Published 27 Nov 2022 in cs.LG and cs.AI

Abstract: We propose an efficient design of Transformer-based models for multivariate time series forecasting and self-supervised representation learning. It is based on two key components: (i) segmentation of time series into subseries-level patches which are served as input tokens to Transformer; (ii) channel-independence where each channel contains a single univariate time series that shares the same embedding and Transformer weights across all the series. Patching design naturally has three-fold benefit: local semantic information is retained in the embedding; computation and memory usage of the attention maps are quadratically reduced given the same look-back window; and the model can attend longer history. Our channel-independent patch time series Transformer (PatchTST) can improve the long-term forecasting accuracy significantly when compared with that of SOTA Transformer-based models. We also apply our model to self-supervised pre-training tasks and attain excellent fine-tuning performance, which outperforms supervised training on large datasets. Transferring of masked pre-trained representation on one dataset to others also produces SOTA forecasting accuracy. Code is available at: https://github.com/yuqinie98/PatchTST.

Long-term Forecasting with Transformers: PatchTST

The paper "A Time Series is Worth 64 Words: Long-term Forecasting with Transformers" introduces PatchTST, a novel Transformer-based model designed for multivariate time series forecasting. This paper provides a comprehensive approach that focuses on enhancing the Transformer model through the integration of segmentation and channel-independence mechanisms. The empirical results demonstrate significant improvements over state-of-the-art (SOTA) models, both in forecasting accuracy and computation efficiency.

Key Innovations

The authors propose two main advancements in Transformer-based time series models:

  1. Patching: The method involves segmenting time series data into subseries-level patches, which are then fed into the Transformer as input tokens. This technique retains local semantic information, significantly reduces computation and memory usage due to a decrease in the number of input tokens, and effectively extends the receptive field of the model.
  2. Channel-Independence: Each channel, representing a single univariate time series, shares the same embedding and Transformer weights across all series. This approach circumvents the complications associated with channel-mixing, wherein the attention network must learn from a combined input vector of all time series. Channel-independence allows each channel to have its own attention patterns, enhancing adaptability and reducing the risk of overfitting.

Empirical Results

The paper reports extensive experiments on eight popular datasets: Weather, Traffic, Electricity, Influenza-like Illness (ILI), and four ETT datasets. PatchTST is benchmarked against SOTA models like Informer, Autoformer, FEDformer, Pyraformer, and DLinear. Key findings from the experiments include:

  • Forecasting Accuracy: PatchTST/64 achieves an overall reduction of 21.0% in Mean Squared Error (MSE) compared to the best results from existing Transformer-based models and 20.2% when using PatchTST/42.
  • Efficiency: The patching technique dramatically decreases the time and space complexity of the model, with training times being reduced by up to 22 times on large datasets.
  • Look-back Window: PatchTST consistently benefits from longer look-back windows, evidenced by the reduction in MSE as the look-back window increases from 96 to 720.

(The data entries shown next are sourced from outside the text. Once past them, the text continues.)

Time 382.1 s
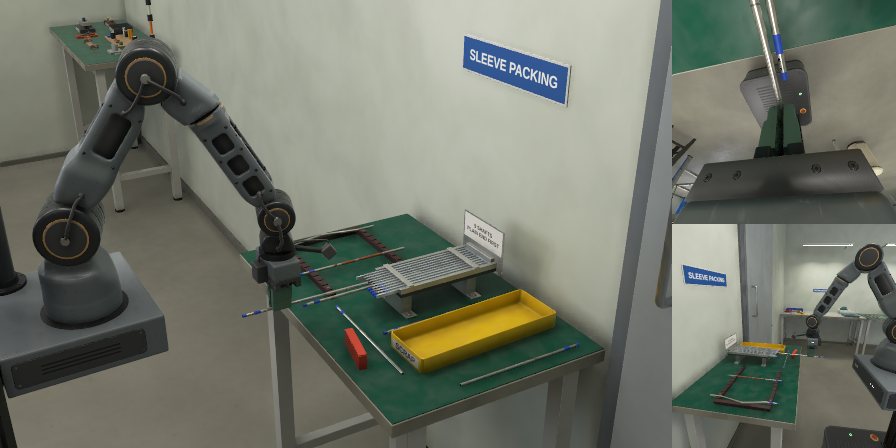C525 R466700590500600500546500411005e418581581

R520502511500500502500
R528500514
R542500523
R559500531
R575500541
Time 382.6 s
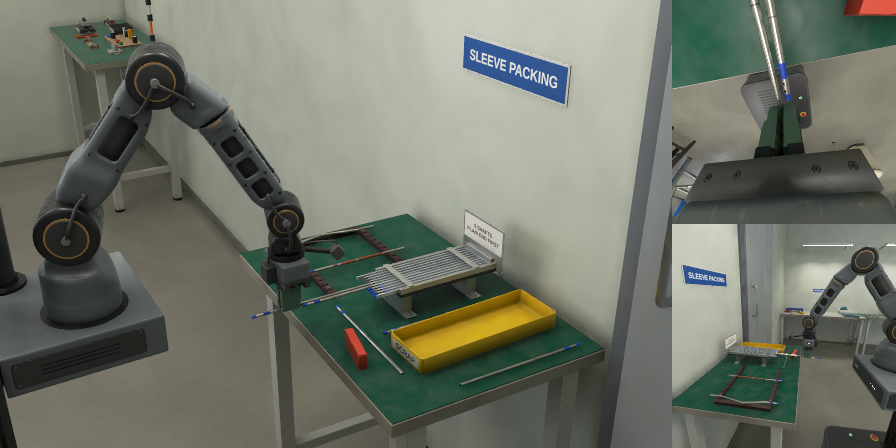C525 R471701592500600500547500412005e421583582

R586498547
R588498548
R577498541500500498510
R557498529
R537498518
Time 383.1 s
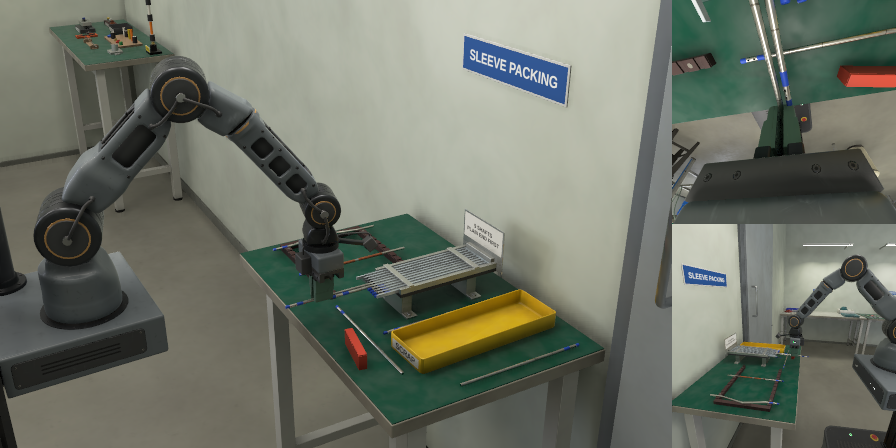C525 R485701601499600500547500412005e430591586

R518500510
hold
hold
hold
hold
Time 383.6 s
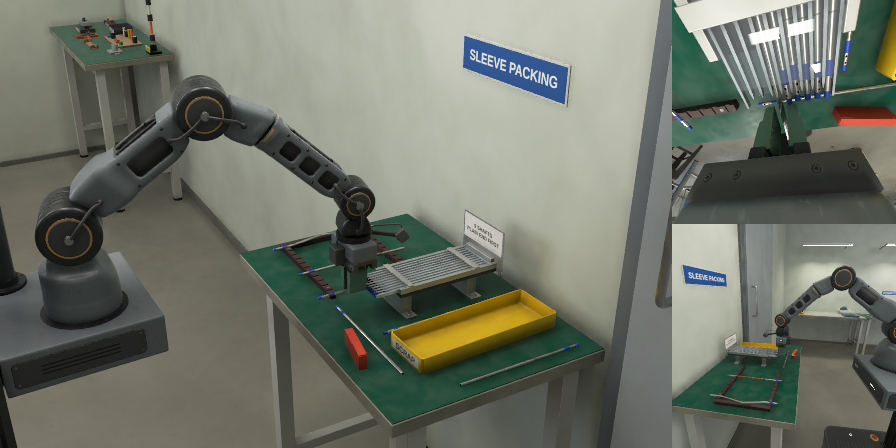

Self-Supervised Representation Learning

The authors also explore the efficacy of PatchTST in self-supervised learning scenarios, leveraging masked autoencoder techniques. The model's ability to learn high-level abstract representations of time series data is validated through fine-tuning and transfer learning tasks. Key insights include:

  • Fine-tuning Performance: Self-supervised PatchTST outperforms training from scratch with fine-tuning, displaying superior results in most cases.
  • Transfer Learning: The model pre-trained on the Electricity dataset achieves commendable forecasting accuracy when transferred to other datasets, showcasing robustness and generalizability.
  • Comparison with Other Self-supervised Methods: PatchTST demonstrates substantial improvements over existing self-supervised learning methods such as BTSF, TS2Vec, TNC, and TS-TCC.

Channel-Independence Analysis

To better understand the effectiveness of channel-independence, several experiments highlight its impact:

  • Adaptability: Channel-independent models allow each time series to learn distinct attention patterns, which is crucial for datasets with series exhibiting different behaviors.
  • Training Efficiency and Overfitting: Channel-independent setups converge faster and are less prone to overfitting compared to channel-mixing approaches, particularly when the training data is limited.

Future Directions

The paper concludes with the potential for PatchTST to serve as a foundational model for future research in Transformer-based time series forecasting. The simplicity and effectiveness of patching are underscored, along with the possibility of extending channel-independence to incorporate inter-channel relationships.

Conclusion

PatchTST presents a significant step forward in the domain of time series forecasting using Transformers. By addressing the limitations of channel-mixing and leveraging the power of patches, it sets a new benchmark for accuracy and efficiency. The model's strong performance in both supervised and self-supervised settings, along with its robustness in transfer learning tasks, marks it as a critical contribution to the field of time series analysis. As research continues, the principles established by PatchTST will likely inspire further advancements and optimizations in Transformer architectures.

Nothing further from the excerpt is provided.